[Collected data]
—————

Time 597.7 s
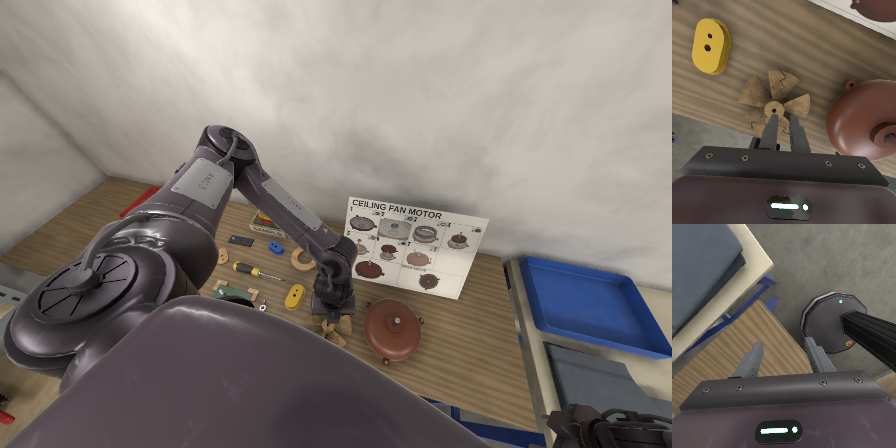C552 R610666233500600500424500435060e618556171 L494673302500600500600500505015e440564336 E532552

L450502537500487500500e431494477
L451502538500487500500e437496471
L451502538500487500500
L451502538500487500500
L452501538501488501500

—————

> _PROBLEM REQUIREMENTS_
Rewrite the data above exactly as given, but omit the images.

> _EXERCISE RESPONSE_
Time 597.7 s
C552 R610666233500600500424500435060e618556171 L494673302500600500600500505015e440564336 E532552

L450502537500487500500e431494477
L451502538500487500500e437496471
L451502538500487500500
L451502538500487500500
L452501538501488501500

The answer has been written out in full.